The Antigravity Terms of Service (Section 6) explicitly prohibits "using the Service in connection with products not provided by us." OpenClaw's plugin was literally called google-antigravity-auth. The Hacker News thread has 478 comments and counting.
The real problem: economics, not ethics
The technical argument for the ban is straightforward. Google aggressively caches prompts for its own first-party clients — prompt caching is how they make $20/mo subscriptions viable. Third-party tools break those cache hit rates. As one HN commenter put it:
"Third-party tools break those cache hit rates, potentially increasing serving costs 5-10x per request. That's a legitimate economic concern."
The buffet analogy from the thread is apt: you paid for all-you-can-eat, but you brought your own takeaway boxes. The restaurant has every right to kick you out. What they don't have the right to do is keep charging you after they've locked the doors.
The enforcement is indefensible
Most of the internet agrees: the ban itself is within Google's rights, but the execution is a disaster.

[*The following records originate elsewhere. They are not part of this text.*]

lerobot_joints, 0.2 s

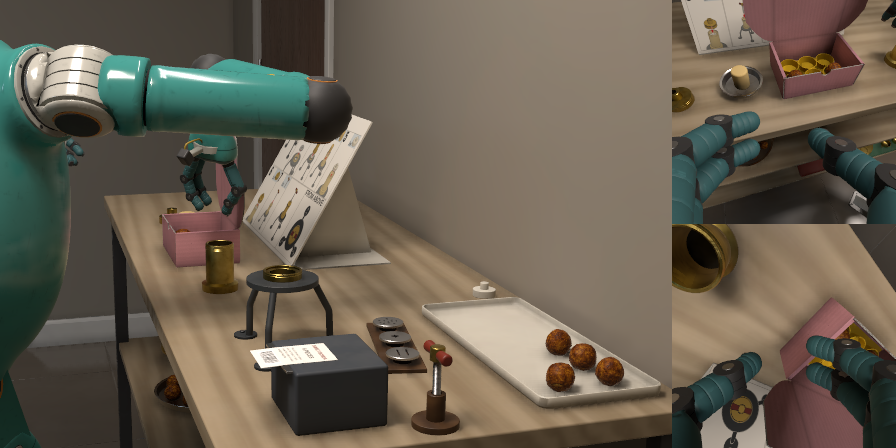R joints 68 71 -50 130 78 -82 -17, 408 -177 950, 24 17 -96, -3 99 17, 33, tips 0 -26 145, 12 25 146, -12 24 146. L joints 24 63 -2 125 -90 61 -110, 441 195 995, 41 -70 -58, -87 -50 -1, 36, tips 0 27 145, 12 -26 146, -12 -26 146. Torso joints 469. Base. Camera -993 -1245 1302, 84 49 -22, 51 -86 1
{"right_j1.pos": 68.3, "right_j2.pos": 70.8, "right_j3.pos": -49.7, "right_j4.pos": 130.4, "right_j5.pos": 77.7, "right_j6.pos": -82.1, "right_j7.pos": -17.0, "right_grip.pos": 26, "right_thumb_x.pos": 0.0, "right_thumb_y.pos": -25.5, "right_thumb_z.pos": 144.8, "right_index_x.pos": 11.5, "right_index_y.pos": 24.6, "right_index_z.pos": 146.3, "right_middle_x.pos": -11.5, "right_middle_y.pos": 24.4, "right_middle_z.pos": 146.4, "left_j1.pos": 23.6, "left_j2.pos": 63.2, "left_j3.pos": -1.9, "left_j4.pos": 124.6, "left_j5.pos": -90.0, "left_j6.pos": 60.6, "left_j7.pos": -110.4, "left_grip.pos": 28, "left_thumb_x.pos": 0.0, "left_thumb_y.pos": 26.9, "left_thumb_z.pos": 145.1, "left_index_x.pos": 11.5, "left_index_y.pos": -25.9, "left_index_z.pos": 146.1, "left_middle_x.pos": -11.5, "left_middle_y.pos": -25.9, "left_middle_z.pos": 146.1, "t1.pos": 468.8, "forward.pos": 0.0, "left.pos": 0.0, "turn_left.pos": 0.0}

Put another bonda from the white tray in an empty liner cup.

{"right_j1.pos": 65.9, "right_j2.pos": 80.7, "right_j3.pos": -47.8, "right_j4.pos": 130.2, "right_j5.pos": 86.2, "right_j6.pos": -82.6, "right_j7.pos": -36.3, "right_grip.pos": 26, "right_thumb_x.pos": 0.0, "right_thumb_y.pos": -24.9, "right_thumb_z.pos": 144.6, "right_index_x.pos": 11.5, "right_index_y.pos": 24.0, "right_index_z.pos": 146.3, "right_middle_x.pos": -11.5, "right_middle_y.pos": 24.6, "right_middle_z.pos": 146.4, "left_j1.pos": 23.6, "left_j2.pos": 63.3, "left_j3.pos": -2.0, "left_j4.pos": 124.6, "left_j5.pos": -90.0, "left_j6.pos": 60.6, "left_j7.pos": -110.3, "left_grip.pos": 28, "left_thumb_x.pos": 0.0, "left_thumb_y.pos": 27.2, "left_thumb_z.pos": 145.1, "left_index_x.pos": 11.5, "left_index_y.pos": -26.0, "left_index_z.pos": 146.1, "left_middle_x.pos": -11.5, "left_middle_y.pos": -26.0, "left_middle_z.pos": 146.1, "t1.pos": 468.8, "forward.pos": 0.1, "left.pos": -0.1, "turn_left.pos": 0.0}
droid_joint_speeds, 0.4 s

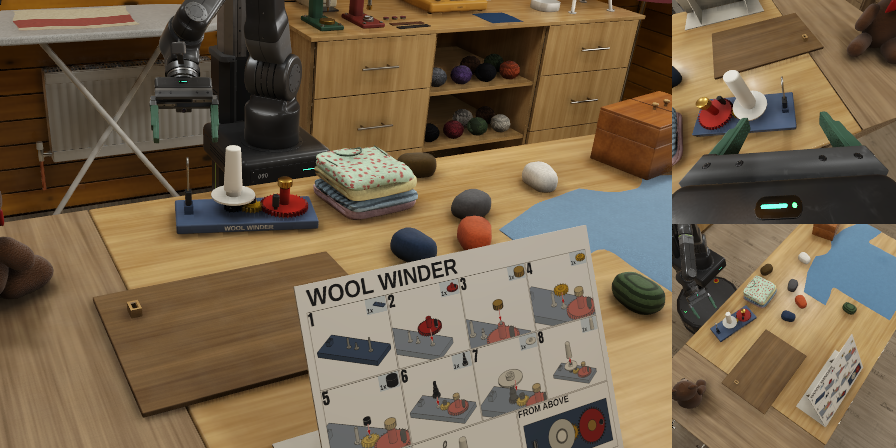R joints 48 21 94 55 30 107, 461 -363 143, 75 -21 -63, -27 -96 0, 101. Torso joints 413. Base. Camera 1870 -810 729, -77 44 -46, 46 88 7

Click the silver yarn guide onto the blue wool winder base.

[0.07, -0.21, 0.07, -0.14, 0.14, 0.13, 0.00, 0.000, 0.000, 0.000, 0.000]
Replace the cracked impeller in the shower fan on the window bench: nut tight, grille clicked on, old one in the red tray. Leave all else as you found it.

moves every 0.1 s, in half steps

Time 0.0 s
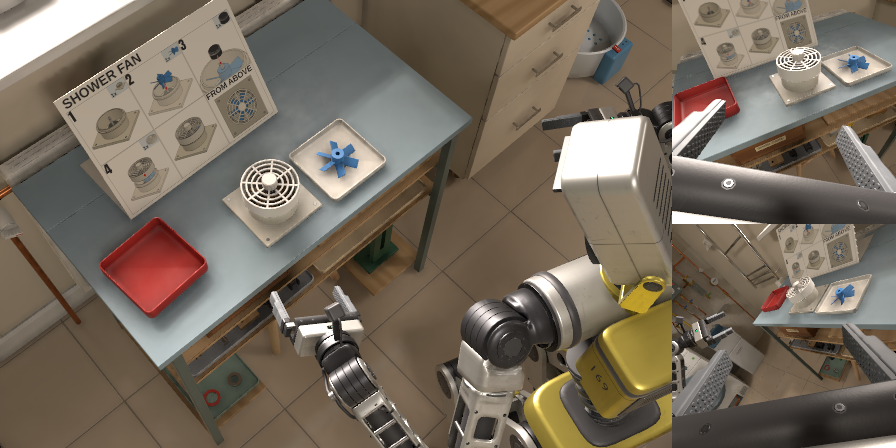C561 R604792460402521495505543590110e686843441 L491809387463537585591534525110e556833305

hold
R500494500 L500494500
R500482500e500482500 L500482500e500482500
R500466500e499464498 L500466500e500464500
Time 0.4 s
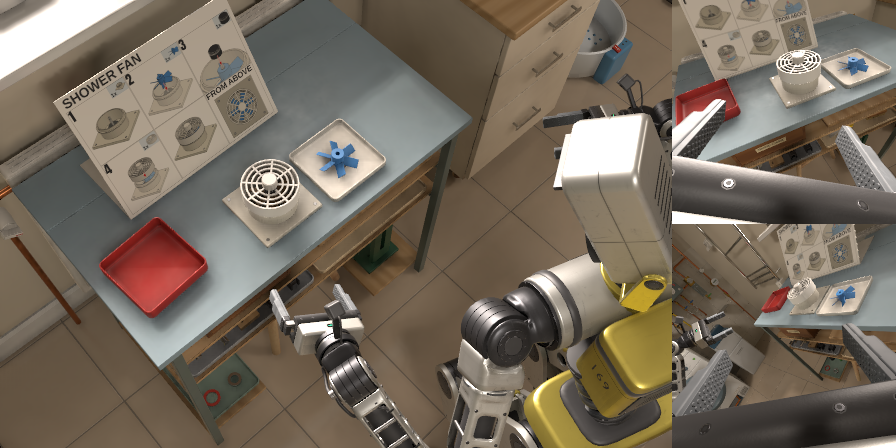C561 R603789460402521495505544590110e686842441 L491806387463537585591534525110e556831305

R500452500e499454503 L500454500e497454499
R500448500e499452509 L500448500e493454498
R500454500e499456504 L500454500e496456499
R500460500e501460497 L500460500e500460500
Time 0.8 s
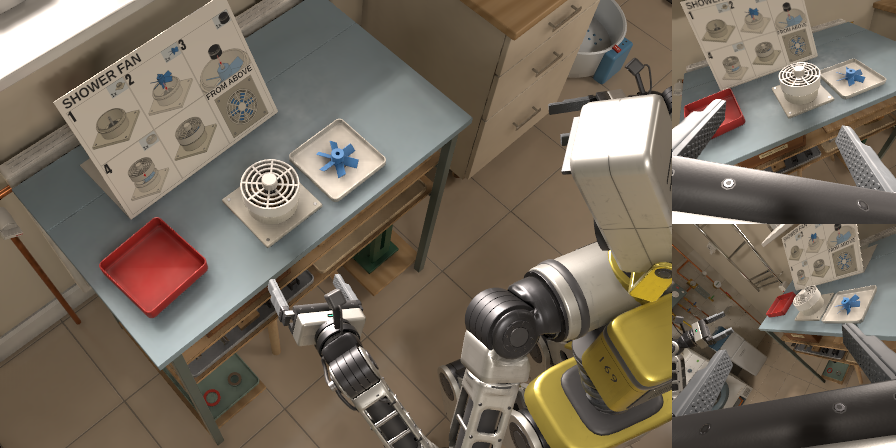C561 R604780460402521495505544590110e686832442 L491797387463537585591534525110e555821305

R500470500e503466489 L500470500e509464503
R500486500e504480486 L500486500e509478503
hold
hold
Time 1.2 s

- Zero-tolerance permanent bans on paying subscribers with no warning
- No graduated response — no email, no "stop doing this or else," just account gone
- Still charging $249/month on bricked accounts
- False positives — people who never used OpenClaw getting banned
- Kafkaesque support — departments bouncing users between each other with no escalation path
One commenter called it "the worst customer experience I've ever seen for a trillion-dollar company." Others noted that a simple "we noticed you're using a third-party tool — please stop or switch to API access" email would have been trivially easy and infinitely more humane.
A pattern, not an incident
This isn't new. We've been tracking this exact pattern:
- January 2026: Anthropic blocks third-party tools that spoof Claude Code's client identity. We wrote about how YA differs from those tools.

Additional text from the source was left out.